No Python code runs at load time. The format is fully validated by Pydantic v2; unknown keys raise an error rather than being silently ignored.
Minimal example¶
[[detectors]]
type = "regex"
patterns = { EMAIL = "[a-zA-Z0-9._%+\\-]+@[a-zA-Z0-9.\\-]+\\.[a-zA-Z]{2,}" }
This produces a pipeline with one regex detector, default span and
entity resolvers, and the label_counter placeholder factory
(yielding tokens like <<EMAIL_1>>).
Full example¶
[pipeline]
name = "pii-en-multi"
description = "GLiNER2 + regex coverage for English text"
schema_version = 1
[[detectors]]
name = "common"
type = "regex"
patterns = { EMAIL = "[a-z]+@[a-z]+\\.[a-z]+", IP_V4 = "\\b(?:\\d{1,3}\\.){3}\\d{1,3}\\b" }
[[detectors]]
name = "gliner2"
type = "gliner2"
model = "fastino/gliner2-multi-v1"
threshold = 0.5
labels = ["person", "city", "email address"]
[span_resolver]
type = "confidence"
[entity_linker]
type = "exact"
[entity_resolver]
type = "merge"
[anonymizer.placeholder_factory]
type = "label_counter"
Reference¶
[pipeline] (optional)¶
| Key | Type | Default | Meaning |
|---|---|---|---|
name |
string | null |
Exposed by /v1/labels. |
description |
string | null |
Free-text doc, not used by code. |
schema_version |
integer | 1 |
Currently the only valid value. |
[[detectors]] (required, at least one)¶
Each entry declares one detector. Multiple entries form an implicit
CompositeDetector, in order.
Common keys:
| Key | Type | Required | Meaning |
|---|---|---|---|
type |
string | yes | Discriminator (regex, gliner2, ...). |
name |
string | no | Used for /v1/labels grouping. |
Per type:
regex
| Key | Type | Required | Meaning |
|---|---|---|---|
patterns |
table[str, str] | yes | Label name to regex pattern. |
gliner2 (requires piighost[gliner2])
| Key | Type | Required | Meaning |
|---|---|---|---|
model |
string | yes | HF model id, e.g. fastino/gliner2-multi-v1. |
labels |
list[str] | yes | Entity types to look for. |
threshold |
float | no | Confidence cutoff, default 0.5. |
flat_ner |
bool | no | Default true. |
spacy (requires piighost[spacy])
| Key | Type | Required | Meaning |
|---|---|---|---|
model |
string | yes | spaCy model name. |
labels |
list[str] | yes | spaCy entity types to keep. |
transformers (requires piighost[transformers])
| Key | Type | Required | Meaning |
|---|---|---|---|
model |
string | yes | HF model id. |
threshold |
float | no | Confidence cutoff, default 0.5. |
llm (requires piighost[llm], secrets in env)

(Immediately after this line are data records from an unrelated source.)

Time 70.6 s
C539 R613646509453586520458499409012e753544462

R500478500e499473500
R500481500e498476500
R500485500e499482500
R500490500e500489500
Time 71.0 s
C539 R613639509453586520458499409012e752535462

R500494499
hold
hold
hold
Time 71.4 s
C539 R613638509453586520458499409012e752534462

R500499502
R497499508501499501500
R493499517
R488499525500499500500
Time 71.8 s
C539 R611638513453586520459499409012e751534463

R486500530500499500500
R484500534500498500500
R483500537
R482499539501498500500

| Key | Type | Required | Meaning |
|---|---|---|---|
provider |
string | yes | e.g. openai, anthropic. |
model |
string | yes | Provider-specific model id. |
labels |
list[str] | yes | Labels to extract. |
API keys are never stored in TOML. They are read from environment variables by the provider client.

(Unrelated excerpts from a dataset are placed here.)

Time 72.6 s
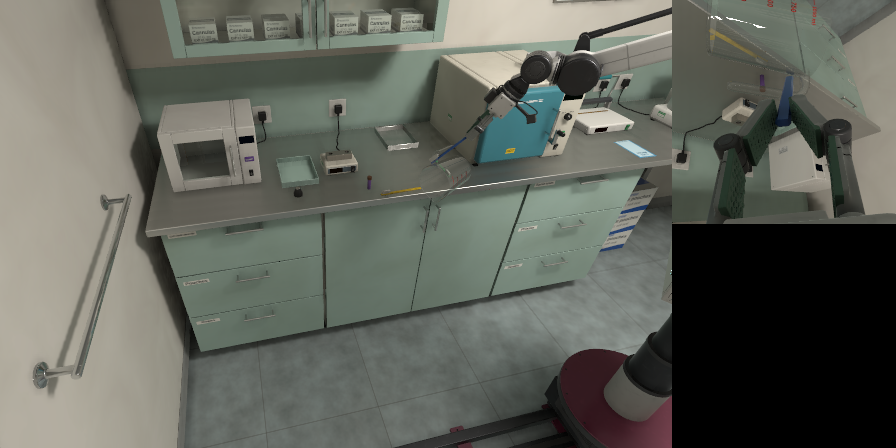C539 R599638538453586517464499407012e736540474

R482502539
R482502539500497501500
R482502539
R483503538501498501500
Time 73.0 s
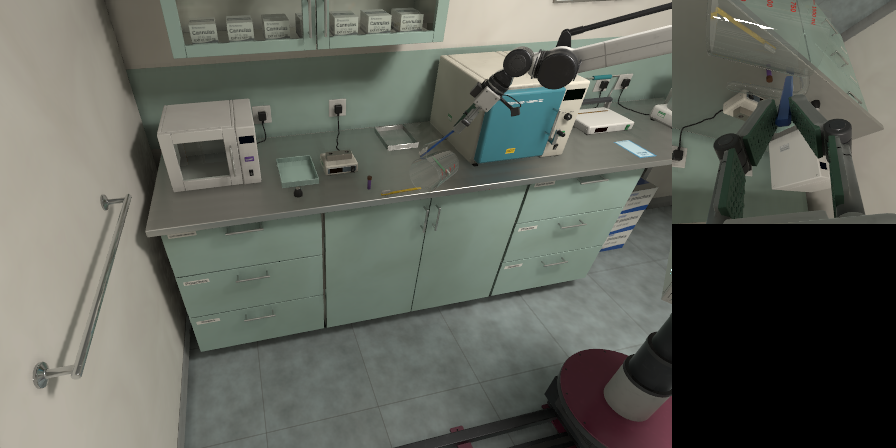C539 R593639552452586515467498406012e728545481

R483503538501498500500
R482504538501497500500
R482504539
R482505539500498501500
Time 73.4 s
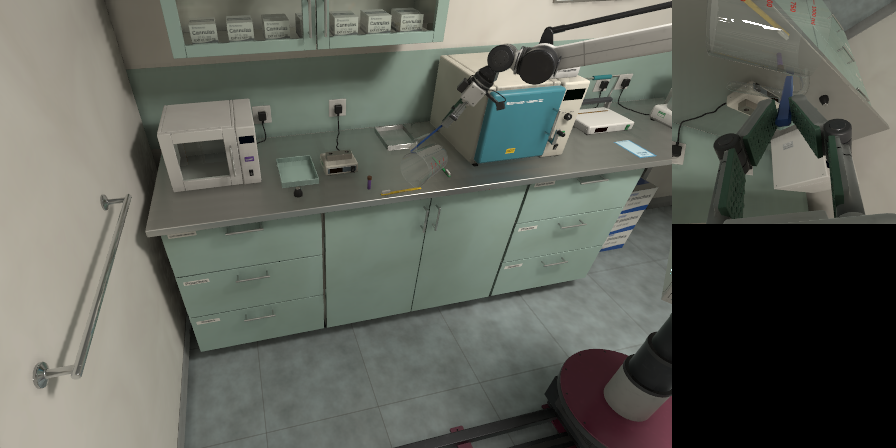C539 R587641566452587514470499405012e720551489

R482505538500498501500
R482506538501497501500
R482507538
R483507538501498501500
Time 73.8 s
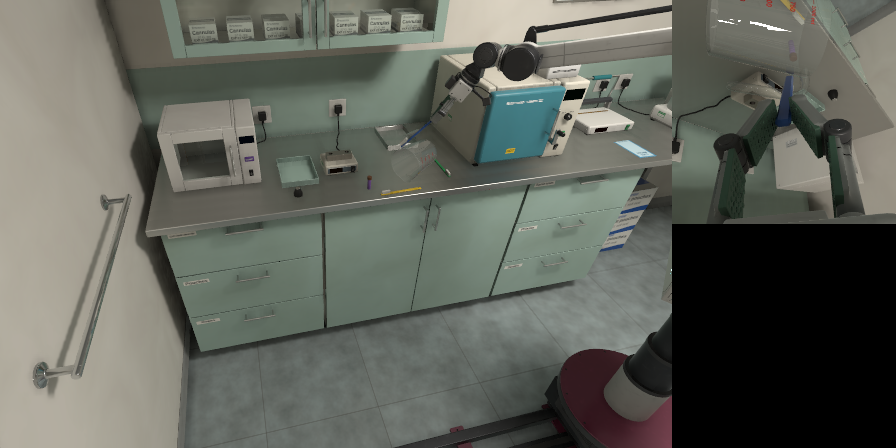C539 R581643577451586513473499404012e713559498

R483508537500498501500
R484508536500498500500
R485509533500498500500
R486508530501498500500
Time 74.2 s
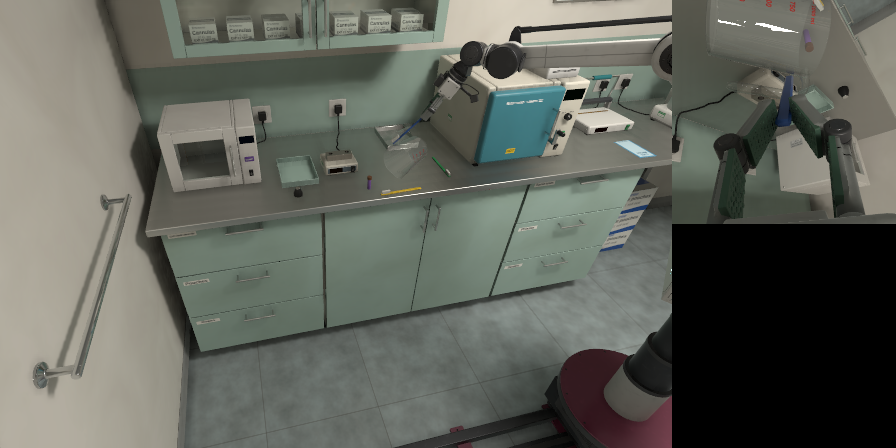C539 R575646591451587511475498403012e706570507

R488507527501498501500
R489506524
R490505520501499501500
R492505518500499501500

chunked (wraps another detector)
| Key | Type | Required | Meaning |
|---|---|---|---|
chunk_size |
integer (>= 1) | yes | Character window per chunk. |
overlap |
integer (>= 0) | no | Overlap between chunks, default 0. |
inner |
detector cfg | yes | The detector to run on each chunk. |
[span_resolver] (optional, default confidence)¶
type |
Behavior |
|---|---|
confidence |
Keep the highest-confidence detection when spans overlap. |
disabled |
No conflict resolution. |
[entity_linker] (optional, default exact)¶
type |
Behavior |
|---|---|
exact |
Word-boundary regex links repeated mentions. |
disabled |
No cross-mention linking. |
[entity_resolver] (optional, default merge)¶
type |
Behavior | Extra key |
|---|---|---|
merge |
Union-find merge. | |
fuzzy |
Jaro-Winkler merge. | threshold (float, 0.0..1.0, default 0.85). |
disabled |
No entity merging. |
[anonymizer] (optional, default default)¶
[anonymizer.placeholder_factory] (optional, default label_counter)¶
type |
Token format | Extra keys |
|---|---|---|
label_counter |
<<PERSON_1>> |
|
label_hash |
<<PERSON_a1b2c3>> |
hash_length (4..64, default 8) |
label |
<<PERSON>> (no disambiguation) |
|
mask |
***** |
mask_char (1 char, default *) |
redact_counter |
<<REDACTED_1>> |
|
redact_hash |
<<REDACTED_a1b2c3>> |
hash_length |
redact |
<<REDACTED>> |
|
faker_counter |
Realistic synthetic value, indexed | locale (default en_US) |
faker_hash |
Realistic synthetic value, hashed | locale, hash_length |
faker |
Realistic synthetic value | locale |
Faker-based factories require piighost[faker].
CLI helpers¶
schema.json is the canonical JSON Schema describing the structure
above, suitable for editor autocompletion or any future web UI.